Hours later she lay awake in the king sized bed and toured the horrible images of the Glumpies in her mind's eye. It was after midnight when she got up, dressed, left the still house, and drove one of the tiny cars out along the same path where the fence opened automatically at her approach by some electronic agreement. At the crest of the hill where the path ended, she got out and walked a short way down and sat in the cool, damp grass. The dark night was stippled with stars, and the soft, yellowish glow of the Glumpies spread out along the pasture. Silently clipping at the grass they didn't need to live, producing oxygen and growing and multiplying without any tending.

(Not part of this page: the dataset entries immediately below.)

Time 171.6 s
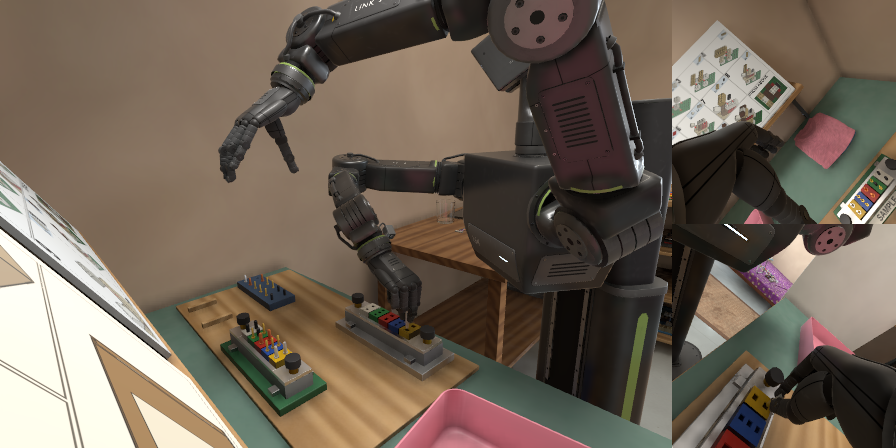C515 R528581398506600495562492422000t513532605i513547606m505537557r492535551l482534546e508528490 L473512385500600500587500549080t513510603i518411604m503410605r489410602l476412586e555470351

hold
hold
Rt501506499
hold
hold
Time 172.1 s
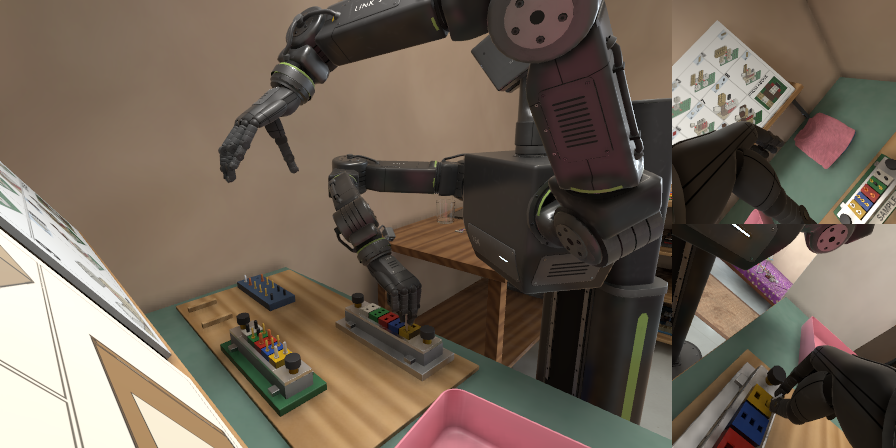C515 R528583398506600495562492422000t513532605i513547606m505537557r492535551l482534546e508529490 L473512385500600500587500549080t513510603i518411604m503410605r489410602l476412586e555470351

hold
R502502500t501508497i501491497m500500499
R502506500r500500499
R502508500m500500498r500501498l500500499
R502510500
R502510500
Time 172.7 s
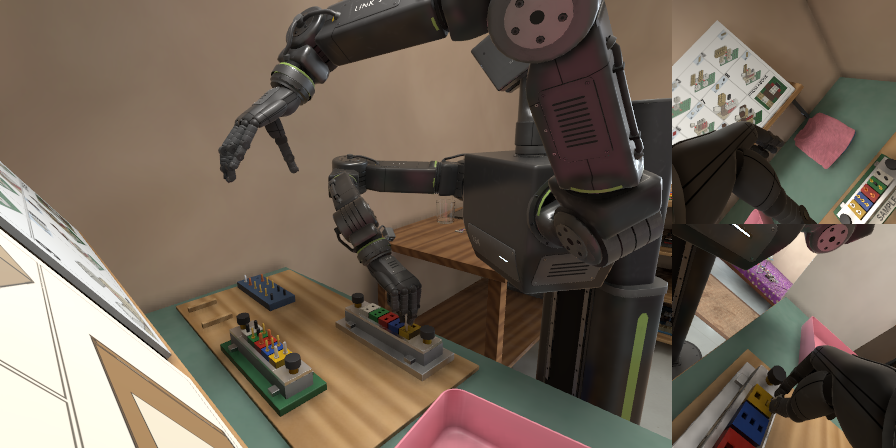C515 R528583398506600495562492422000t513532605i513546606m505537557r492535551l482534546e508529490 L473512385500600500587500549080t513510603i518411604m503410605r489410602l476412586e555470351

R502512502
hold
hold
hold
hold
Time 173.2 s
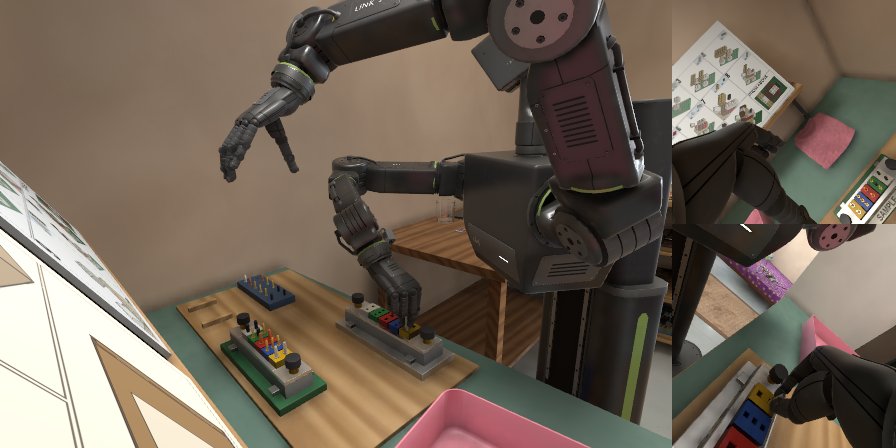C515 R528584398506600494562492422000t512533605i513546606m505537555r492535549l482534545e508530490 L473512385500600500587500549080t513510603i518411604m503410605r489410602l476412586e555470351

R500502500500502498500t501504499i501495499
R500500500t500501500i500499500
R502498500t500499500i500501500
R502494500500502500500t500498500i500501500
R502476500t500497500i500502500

She sat for how long she didn't know, weighing what had happened that afternoon, balancing what she had been told by the rancher against what she had seen. She thought of places on the map devastated by drought where nothing would grow and pictured the starving hoards of central Africa and desolate desert tribes and was amazed at her own arrogance of denying anyone sustenance because she was squeamish over the ethical boundary the rancher and his scientists may have crossed.

"They're kind of nice to look at in the night, aren't they?"

"Jeff, I'm sorry. I mean, I can't..."

"I'm sorry, Terry, it's a lot to take in one shot. I should have been a little more sensitive. I was trying to shock you, and unfortunately it worked."

"I couldn't sleep thinking about them. I had to come out here."

The rancher wrapped a chenille blanket already warm from his own body around her shoulders, sat in the grass next to her and handed her a foil wrapped sandwich. A rich barbeque aroma rose from its metallic folds. "Maybe you were just hungry. No one should go to bed hungry."

"You're going to help the whole world with these Glumpies, aren't you?"

"I hope we're going to help the whole world with them. Go ahead, eat."

She bit into the sandwich. It was spicy and rich, and the brioche roll was sopping with tangy sauce. She chewed the filling, forcing down an initial wave of revulsion from the density and grain of the meat. They are not animals, she thought as she swallowed.

Jeff watched her, her face messy with barbeque sauce, like blood smeared across a smile that crept up as she ate. He finally took the chance to do what he had wanted all day and leaned in to kiss her while she giggled, still chewing.